= Claus Helmut Drese =

German Opera and theatre manager (1922–2011)

Claus Helmut Drese (25 December 1922, in Aachen - 10 February 2011, in Horgen, Switzerland) was a German opera and theatre administrator, and author.

==Early career==
Drese began his career as a dramaturg at the Marburger Schauspielhaus in 1946. From 1952 to 1959, he was chief dramaturg and director at the Mannheim National Theatre. He was a theatre director in Heidelberg from 1959 to 1962. From 1962 to 1968, he was director of the Hessisches Staatstheater Wiesbaden and gained prominence by inviting several theatre companies from Eastern Europe to the Internationale Maifestspiele Wiesbaden. In 1968, he became Generalintendant for opera and theatre in Cologne. There, he first collaborated with Jean-Pierre Ponnelle. In 1975, he became artistic director of the Zurich Opera House, where his achievements included productions of Monteverdi's operas conducted by Nikolaus Harnoncourt and staged by Ponnelle.

==Vienna State Opera==
In 1984, Austrian culture minister Helmut Zilk designated Drese as director of the Vienna State Opera in Vienna. Drese began his tenure in 1986 and chose Claudio Abbado as the State Opera's music director. In the following five years, the State Opera experienced a very fruitful period. Abbado conducted both new productions and revivals, among them Un ballo in maschera (staged by Gianfranco de Bosio, designed by Emmanuele Luzzati), L'Italiana in Algeri (staged and designed by Ponnelle), Carmen (revival of the 1978 Franco Zeffirelli-production), Pelléas et Mélisande (staged by Antoine Vitez and designed by Yannis Kokkos), Il viaggio a Reims (staged by Luca Ronconi and designed by Gae Aulenti), Don Carlo (staged and designed by Pier Luigi Pizzi), Don Giovanni (staged by Luc Bondy, with Ruggero Raimondi as the Don), Le nozze di Figaro (staged by Jonathan Miller). Drese initiated cycle of all the major Mozart-operas.

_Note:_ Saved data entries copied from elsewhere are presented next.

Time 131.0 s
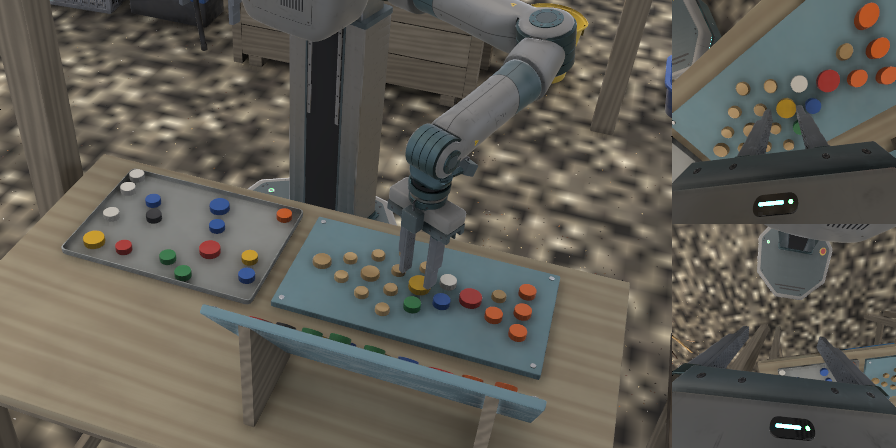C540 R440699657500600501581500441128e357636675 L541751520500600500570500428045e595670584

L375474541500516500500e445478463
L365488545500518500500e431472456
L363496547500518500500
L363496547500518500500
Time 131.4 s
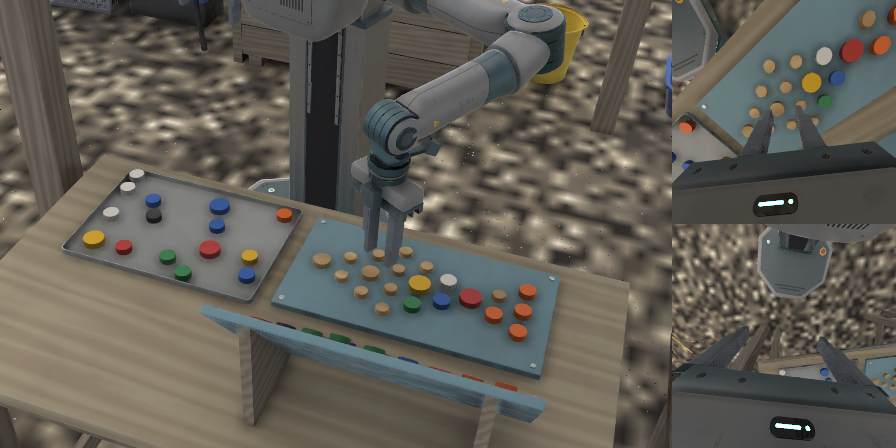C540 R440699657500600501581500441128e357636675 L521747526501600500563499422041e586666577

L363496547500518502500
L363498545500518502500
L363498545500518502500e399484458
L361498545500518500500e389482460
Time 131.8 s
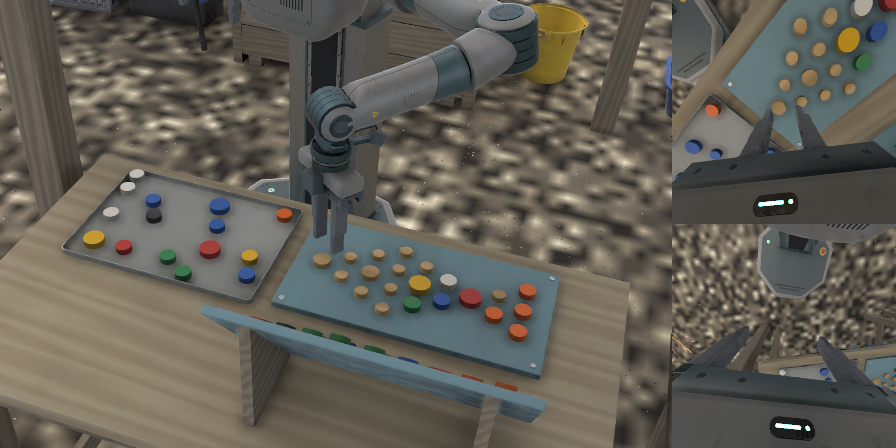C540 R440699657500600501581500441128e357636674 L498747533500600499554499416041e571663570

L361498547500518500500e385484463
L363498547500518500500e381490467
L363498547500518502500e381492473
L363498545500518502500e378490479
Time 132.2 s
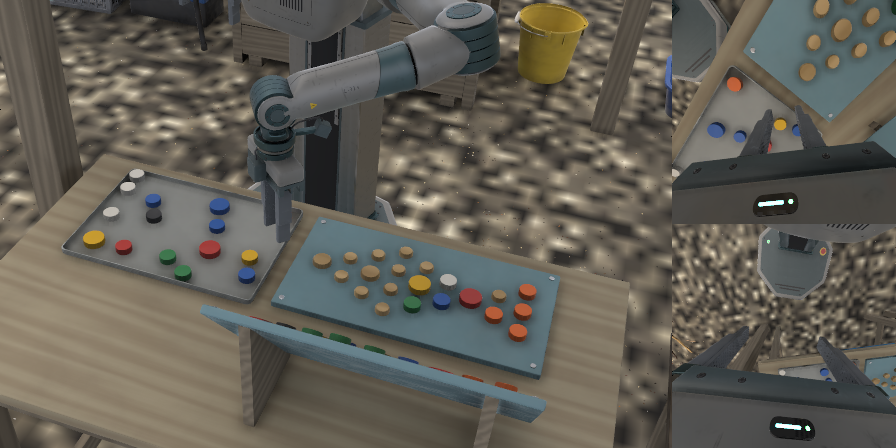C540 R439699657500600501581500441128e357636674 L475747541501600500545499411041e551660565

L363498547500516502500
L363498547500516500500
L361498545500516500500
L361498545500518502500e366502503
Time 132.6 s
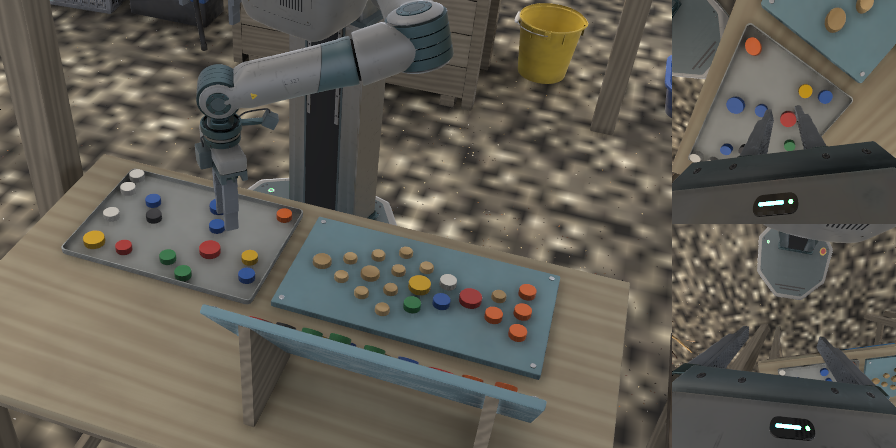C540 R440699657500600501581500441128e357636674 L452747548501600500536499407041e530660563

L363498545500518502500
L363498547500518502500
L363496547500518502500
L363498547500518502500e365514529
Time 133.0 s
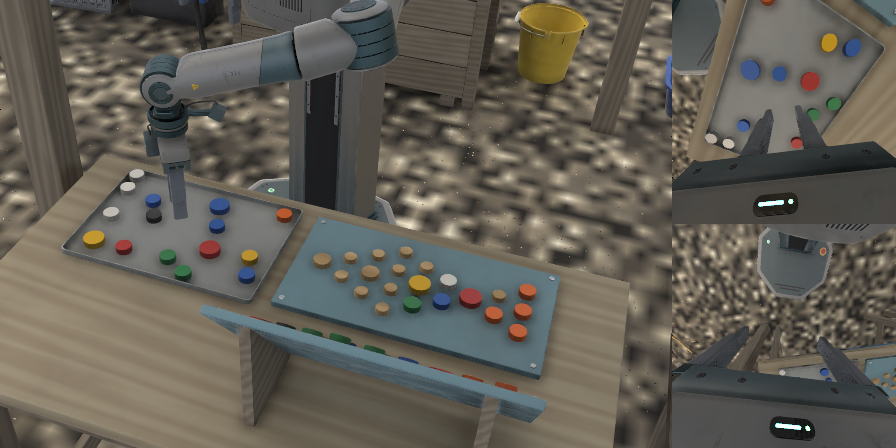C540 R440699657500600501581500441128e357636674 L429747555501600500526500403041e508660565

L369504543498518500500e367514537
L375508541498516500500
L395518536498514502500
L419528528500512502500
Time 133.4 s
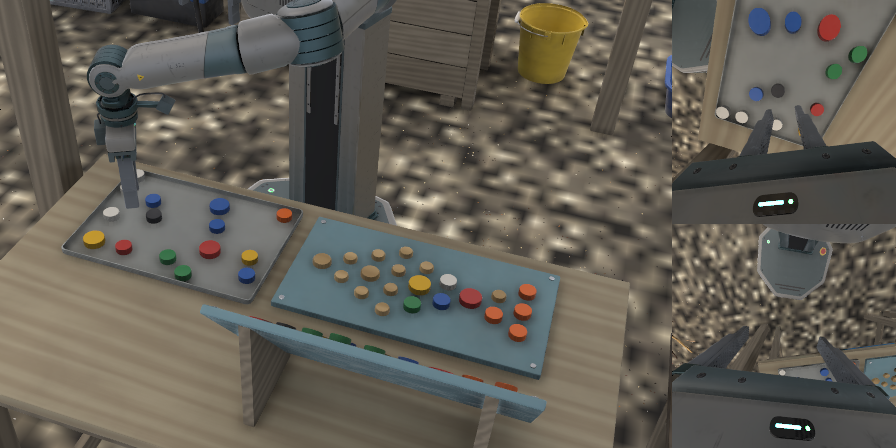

Drese also engaged conductors who had never conducted at the State Opera before, such as Harnoncourt (Idomeneo in 1987, followed by Die Zauberflöte staged by Otto Schenk in 1988, Die Entführung aus dem Serail and Così fan tutte in 1989), Colin Davis (Werther staged by Pierluigi Samaritani), Die Meistersinger von Nürnberg), Seiji Ozawa (Eugene Onegin in 1988; a critically acclaimed production with Mirella Freni and Nicolai Ghiaurov).

==Criticism, dismissal and aftermath==
Though Drese's term was internationally acknowledged as a very successful one, he received criticism for aspects of his work, such as excessive expenditure on 'star' opera singers. In June 1988, just days after the acclaimed first night of Pellèas et Mélisande, then Social Democratic culture minister Hilde Hawlicek met with Drese. She told him that his contract was not to be extended after 1991 and presented him his successors, Eberhard Wächter and Ioan Holender. Drese contemplated about resigning immediately, but finally chose to fulfill his contract. His final premiere in June 1991 was Der ferne Klang by Franz Schreker, conducted by Gerd Albrecht and staged by Jürgen Flimm. Ultimately, Drese's ideas to secure the State Opera's independence from the other state theatres were realized years later by his successor Holender, in addition to his idea of establishing longer running series of performances.